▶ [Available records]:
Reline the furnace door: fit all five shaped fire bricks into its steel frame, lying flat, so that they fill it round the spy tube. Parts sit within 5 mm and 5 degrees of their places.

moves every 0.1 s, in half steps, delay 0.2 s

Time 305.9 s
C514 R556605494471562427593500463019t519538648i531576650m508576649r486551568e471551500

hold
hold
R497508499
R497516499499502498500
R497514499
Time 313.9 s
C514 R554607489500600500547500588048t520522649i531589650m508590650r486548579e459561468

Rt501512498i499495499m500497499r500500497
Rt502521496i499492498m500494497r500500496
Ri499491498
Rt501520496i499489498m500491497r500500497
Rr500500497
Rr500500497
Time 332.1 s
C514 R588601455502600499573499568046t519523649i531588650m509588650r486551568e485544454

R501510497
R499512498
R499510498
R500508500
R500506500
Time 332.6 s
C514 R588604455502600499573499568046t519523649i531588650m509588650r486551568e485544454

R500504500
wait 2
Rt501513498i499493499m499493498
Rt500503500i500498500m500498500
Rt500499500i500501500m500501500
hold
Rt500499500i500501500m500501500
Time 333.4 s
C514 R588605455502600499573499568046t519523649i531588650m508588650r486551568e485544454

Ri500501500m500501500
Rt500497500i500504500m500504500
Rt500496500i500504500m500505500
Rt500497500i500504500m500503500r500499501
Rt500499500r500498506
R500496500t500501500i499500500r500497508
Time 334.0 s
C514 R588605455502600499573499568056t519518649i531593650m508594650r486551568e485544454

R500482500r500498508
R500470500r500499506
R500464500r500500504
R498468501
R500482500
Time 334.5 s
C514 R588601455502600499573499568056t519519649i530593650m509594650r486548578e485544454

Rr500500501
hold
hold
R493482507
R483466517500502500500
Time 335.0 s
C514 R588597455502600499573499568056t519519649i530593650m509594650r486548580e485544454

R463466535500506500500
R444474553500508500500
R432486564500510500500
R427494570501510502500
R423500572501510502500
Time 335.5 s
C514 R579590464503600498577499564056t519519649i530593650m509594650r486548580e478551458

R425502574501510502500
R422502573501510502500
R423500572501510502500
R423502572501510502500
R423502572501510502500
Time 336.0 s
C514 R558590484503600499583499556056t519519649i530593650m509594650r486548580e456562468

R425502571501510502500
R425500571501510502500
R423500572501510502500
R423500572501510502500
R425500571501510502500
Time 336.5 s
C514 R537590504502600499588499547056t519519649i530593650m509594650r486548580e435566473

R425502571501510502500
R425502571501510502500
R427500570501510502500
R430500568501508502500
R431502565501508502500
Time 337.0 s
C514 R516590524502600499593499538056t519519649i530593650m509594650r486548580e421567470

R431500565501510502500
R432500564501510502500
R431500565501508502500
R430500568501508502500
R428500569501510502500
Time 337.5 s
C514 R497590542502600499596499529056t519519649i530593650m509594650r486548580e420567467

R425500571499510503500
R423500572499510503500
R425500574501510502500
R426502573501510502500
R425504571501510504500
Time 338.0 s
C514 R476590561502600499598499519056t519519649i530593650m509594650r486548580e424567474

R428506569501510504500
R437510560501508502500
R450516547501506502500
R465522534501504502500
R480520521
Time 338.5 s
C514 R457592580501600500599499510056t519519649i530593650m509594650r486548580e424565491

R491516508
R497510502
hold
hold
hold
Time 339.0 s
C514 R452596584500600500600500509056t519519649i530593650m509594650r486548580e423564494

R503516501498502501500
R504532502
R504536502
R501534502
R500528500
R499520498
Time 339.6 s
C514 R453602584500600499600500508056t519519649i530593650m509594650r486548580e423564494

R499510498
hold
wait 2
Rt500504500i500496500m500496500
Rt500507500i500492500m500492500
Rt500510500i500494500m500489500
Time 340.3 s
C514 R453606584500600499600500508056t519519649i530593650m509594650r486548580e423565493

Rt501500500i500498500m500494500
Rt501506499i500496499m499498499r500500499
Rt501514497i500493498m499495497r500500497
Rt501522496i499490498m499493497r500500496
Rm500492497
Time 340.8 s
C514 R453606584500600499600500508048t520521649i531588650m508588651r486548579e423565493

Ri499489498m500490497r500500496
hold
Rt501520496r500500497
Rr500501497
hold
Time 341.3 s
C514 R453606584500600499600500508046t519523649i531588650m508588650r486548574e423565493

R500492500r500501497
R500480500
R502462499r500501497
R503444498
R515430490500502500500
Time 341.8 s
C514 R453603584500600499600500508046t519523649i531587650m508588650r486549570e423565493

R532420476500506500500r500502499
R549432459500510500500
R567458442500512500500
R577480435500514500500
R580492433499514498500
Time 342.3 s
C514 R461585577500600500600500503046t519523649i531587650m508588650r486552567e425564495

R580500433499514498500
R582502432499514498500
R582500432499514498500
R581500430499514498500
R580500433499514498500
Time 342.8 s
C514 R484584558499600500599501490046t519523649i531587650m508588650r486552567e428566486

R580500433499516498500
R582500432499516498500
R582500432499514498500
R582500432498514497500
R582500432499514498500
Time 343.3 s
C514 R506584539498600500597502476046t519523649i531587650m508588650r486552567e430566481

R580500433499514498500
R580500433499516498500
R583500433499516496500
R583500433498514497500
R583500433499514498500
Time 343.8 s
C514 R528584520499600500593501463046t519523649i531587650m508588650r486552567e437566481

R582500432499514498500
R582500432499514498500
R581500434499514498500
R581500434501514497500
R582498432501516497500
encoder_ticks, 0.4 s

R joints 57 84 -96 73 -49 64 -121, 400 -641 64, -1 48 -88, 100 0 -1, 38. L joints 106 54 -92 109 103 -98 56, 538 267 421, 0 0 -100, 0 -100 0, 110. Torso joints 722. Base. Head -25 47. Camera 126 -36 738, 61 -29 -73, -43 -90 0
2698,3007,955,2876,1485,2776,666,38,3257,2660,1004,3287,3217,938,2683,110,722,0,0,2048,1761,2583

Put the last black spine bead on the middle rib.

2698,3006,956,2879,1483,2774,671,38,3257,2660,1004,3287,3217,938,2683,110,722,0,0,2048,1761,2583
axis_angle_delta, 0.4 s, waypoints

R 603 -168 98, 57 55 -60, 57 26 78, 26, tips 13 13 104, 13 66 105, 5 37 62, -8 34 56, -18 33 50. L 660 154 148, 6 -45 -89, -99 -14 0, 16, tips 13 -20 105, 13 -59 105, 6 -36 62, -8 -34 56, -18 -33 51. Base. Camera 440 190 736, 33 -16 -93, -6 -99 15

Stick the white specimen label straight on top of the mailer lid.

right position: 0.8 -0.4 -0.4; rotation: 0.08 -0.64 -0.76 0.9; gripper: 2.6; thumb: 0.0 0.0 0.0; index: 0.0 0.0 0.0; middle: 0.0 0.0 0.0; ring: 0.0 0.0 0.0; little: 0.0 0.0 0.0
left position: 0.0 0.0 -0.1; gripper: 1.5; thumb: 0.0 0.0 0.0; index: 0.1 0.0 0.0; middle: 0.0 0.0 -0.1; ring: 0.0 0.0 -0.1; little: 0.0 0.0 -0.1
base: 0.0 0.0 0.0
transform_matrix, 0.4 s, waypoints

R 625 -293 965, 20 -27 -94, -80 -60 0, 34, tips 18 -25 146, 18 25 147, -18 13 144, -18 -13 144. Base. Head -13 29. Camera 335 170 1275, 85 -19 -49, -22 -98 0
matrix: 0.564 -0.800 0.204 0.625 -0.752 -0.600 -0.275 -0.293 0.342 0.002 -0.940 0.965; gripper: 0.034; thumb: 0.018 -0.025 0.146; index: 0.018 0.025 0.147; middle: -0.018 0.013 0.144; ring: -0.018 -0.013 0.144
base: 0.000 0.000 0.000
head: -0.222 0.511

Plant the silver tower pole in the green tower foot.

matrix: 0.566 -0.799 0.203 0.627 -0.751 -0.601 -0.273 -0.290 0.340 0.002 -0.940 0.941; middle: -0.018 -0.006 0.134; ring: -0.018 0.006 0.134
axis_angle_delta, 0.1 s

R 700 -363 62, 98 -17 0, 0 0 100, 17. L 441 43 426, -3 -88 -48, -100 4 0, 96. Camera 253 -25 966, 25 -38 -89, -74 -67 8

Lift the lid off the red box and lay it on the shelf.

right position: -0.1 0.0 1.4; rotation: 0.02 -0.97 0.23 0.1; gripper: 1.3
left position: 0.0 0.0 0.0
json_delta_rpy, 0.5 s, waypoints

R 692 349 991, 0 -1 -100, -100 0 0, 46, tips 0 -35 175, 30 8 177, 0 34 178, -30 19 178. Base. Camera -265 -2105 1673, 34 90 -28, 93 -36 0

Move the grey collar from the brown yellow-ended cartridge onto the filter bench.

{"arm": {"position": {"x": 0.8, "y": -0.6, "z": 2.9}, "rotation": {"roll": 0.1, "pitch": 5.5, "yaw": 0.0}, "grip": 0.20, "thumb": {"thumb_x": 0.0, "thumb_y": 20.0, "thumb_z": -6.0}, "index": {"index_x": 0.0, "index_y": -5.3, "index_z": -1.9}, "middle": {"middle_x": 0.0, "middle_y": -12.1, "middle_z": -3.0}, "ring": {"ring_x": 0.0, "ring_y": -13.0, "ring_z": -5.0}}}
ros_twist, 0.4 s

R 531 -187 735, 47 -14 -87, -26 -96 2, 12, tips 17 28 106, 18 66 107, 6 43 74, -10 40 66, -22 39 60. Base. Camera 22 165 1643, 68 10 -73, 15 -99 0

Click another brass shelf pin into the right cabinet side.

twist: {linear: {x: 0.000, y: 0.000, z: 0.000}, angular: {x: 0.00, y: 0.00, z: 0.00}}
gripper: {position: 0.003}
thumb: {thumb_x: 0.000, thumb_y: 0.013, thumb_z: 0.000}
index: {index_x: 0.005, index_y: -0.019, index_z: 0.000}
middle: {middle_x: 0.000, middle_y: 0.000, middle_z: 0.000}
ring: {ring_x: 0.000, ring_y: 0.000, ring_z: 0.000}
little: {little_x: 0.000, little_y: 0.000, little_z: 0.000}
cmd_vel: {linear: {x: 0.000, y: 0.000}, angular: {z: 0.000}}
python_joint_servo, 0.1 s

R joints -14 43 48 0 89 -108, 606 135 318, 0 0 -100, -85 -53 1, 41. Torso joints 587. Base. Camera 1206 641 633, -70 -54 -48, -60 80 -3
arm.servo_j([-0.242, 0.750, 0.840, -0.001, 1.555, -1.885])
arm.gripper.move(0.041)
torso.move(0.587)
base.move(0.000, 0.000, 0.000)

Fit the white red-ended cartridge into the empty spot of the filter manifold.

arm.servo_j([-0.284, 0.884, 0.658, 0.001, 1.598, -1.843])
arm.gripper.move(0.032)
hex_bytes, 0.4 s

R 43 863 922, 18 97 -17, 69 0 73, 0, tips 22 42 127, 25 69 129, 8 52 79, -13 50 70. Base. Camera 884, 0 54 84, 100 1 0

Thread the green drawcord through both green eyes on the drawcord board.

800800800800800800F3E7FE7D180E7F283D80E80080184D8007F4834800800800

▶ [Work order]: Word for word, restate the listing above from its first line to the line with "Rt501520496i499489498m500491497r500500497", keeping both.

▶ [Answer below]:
Reline the furnace door: fit all five shaped fire bricks into its steel frame, lying flat, so that they fill it round the spy tube. Parts sit within 5 mm and 5 degrees of their places.

moves every 0.1 s, in half steps, delay 0.2 s

Time 305.9 s
C514 R556605494471562427593500463019t519538648i531576650m508576649r486551568e471551500

hold
hold
R497508499
R497516499499502498500
R497514499
Time 313.9 s
C514 R554607489500600500547500588048t520522649i531589650m508590650r486548579e459561468

Rt501512498i499495499m500497499r500500497
Rt502521496i499492498m500494497r500500496
Ri499491498
Rt501520496i499489498m500491497r500500497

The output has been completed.